If you have ever tried to sniff Pokemon Go network traffic through a proxy, maybe you was disappointed when Niantic Inc. has released the 0.31 version, adding SSL pinning to their apk. Let’s see how remove SSL pinning.
SSL Pinning is a method to secure communication. We all know that http is not secure, it can be intercepted by an attacker. So it was invented https, which encrypt every packet between the client and the server with a certificate, so that an attacker cannot sniff data using a man-in-the-middle attack.
Most of the apps today use https, but we are still able to sniff their network traffic. Why? Because many apps doesn’t use SSL pinning: they check that the connection is a https connection, but they don’t check that the SSL Certificate used to encrypt data is the one of the original server.
So an attacker can install the malicious certificate on the smartphone, use a proxy that encrypt data with the malicious certificate, and intercepting all. The app is communicating in a https connection, but not with the real server.
Pokemon Go, since v.0.31, uses SSL pinning, so it checks that the certificate used to encrypt data is the real one. If it discover that the certificate is not trusted, the app doesn’t start, showing a connection problem error.
If we were able to remove the SSL pinning, the app wouldn’t check for the right certificate.
But how to remove SSL pinning? Inspired by this article, I began to work on android apk, but instead of that article, Niantic Inc. has obfuscated better the .so library they used.
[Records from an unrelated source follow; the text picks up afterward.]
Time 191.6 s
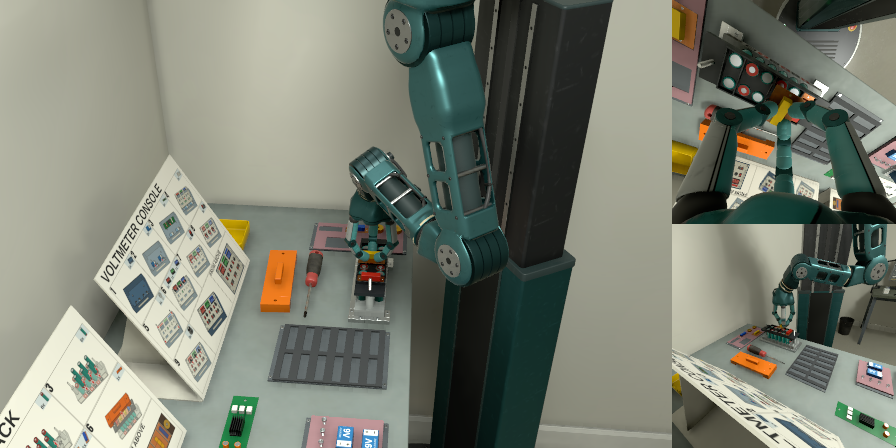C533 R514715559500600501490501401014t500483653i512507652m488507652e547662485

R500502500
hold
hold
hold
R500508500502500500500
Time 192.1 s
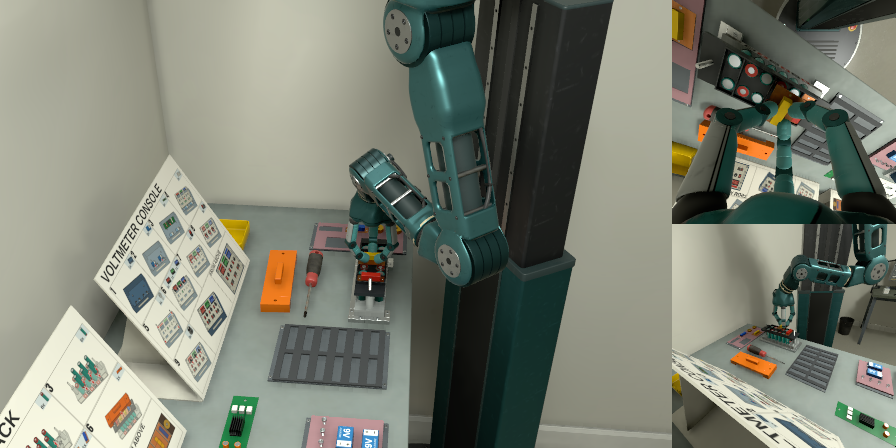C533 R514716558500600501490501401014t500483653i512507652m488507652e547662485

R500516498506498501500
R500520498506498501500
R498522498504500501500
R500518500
So i worked on the Java code.
Nope, you need only apktool, and the android sdk.
First of all, we have to decompile the apk with apktool:
$ apktool d pokemon-go.apk
It will create a directory with the apk decompiled in .smali code, the android machine language.
We have to go in smali/com/nianticlabs/nia/network/, open NianticTrustManager.smali and comment these rows (157, 194, 226, 230, 234):
Now we need to recompile the apk. So, first of all:
$ apktool b pokemon-go
where pokemon-go is the directory with all your previously decompiled code.
Now we have only to sign it with our keystore, install it on smartphone, et voila’, we can mitm and see the traffic:
Thanks for reading, as you can see it’s not so difficult to remove SSL pinning.